En 1994, trente ans après les premières résolutions de structures de protéines par cristallographie, alors que les recherches sur le repliement protéique battent leur plein (avec notamment la création de la compétition CASP), George Rose et Trevor Creamer, deux biochimistes de l’Université de St Louis, Missouri, publient un bref article qui contient une prédiction et un défi :

  • Face à l’explosion de la quantité de données expérimentales disponibles et à l’essor des approches théoriques, notre duo annonce que le problème du repliement protéique sera résolu d’ici la fin de la décennie.
  • Rose et Trevor constatent cependant que le processus de repliement d’une protéine est à la fois remarquablement sensible (une mutation bien placée peut parfois suffire à complètement perturber la structure d’une protéine) et étonnamment robuste (des protéines présentant une faible homologie de séquence, inférieure à 30%, peuvent néanmoins adopter des structures similaires, c’est par exemple le cas des globines). C’est pourquoi il mettent au défi leurs collègues de complètement réorganiser le repliement d’une protéine globulaire (c’est à dire non désordonnée) en modifiant au plus 50% de sa séquence. En récompense, un prix de 1000$ sera attribué à la première équipe de recherche capable de relever ce défi, qui porte le nom de Paracelsus Challenge, en hommage au médecin et alchimiste suisse du 16ème siècle,

En ce qui concerne leur prédiction, il faudra en fait attendre novembre 2020, et les résultats spectaculaires du logiciel AlphaFold2 à la compétition CASP pour annoncer la résolution du problème du repliement protéique (nonobstant quelques limitations), soit 20 ans de plus que ce qui était initialement annoncé.

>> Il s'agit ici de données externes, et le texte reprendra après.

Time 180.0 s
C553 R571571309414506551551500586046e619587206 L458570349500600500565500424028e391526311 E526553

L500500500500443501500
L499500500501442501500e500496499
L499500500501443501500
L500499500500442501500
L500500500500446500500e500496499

Mais de manière surprenante, le défi de Paracelse connaîtra une existence bien plus brève. Trois ans à peine après sa création, deux laboratoires avaient déjà réussi à produire des protéines satisfaisant les conditions du défi. À l’université de Yale, l’équipe de Lynne Regan conçoit la protéine Janus (du nom du dieu au deux visages), qui présente un repliement en hélices α, alors que sa séquence coincide à 50% avec celle d’une protéine G, qui possède elle un repliement mixte α+β (similaire à celui de la chémokine XCL1). De l’autre côté de l’Atlantique, le laboratoire de Janet Thornton au University College de Londres concevait la Paracelsin-43, une petite protéine elle aussi toute en hélices α, mais dont la séquence coïncide à 53% avec une protéine ne comportant que des feuillets β.

La séquence de la protéine Janus est homologue à 50% à celle d’une protéine G (en vert, pdb 2gb1). Elle adopte pourtant un repliement en hélices α comme la protéine Rop (en violet, pdb 1rpr) avec laquelle elle ne partage que 41% d’identité de séquence.

Et c’est ainsi que dans un article de 1997, George Rose épilogue sur le défi lancé trois ans auparavant avec son collègue, et qu’ils considéraient alors comme impossible à relever. Il revient plus particulièrement le prix qui avait été offert en récompense. À l’époque, ces 1000$ étaient la plus petite somme susceptible de susciter l’intérêt de la communauté scientifique, tout en étant le maximum qu’ils pouvaient réunir auprès de différents sponsors. Rétrospectivement, et devant la facilité avec laquelle de défi a été relevé, le voilà qui conclut :

On aurait mieux fait d’offrir un t-shirt.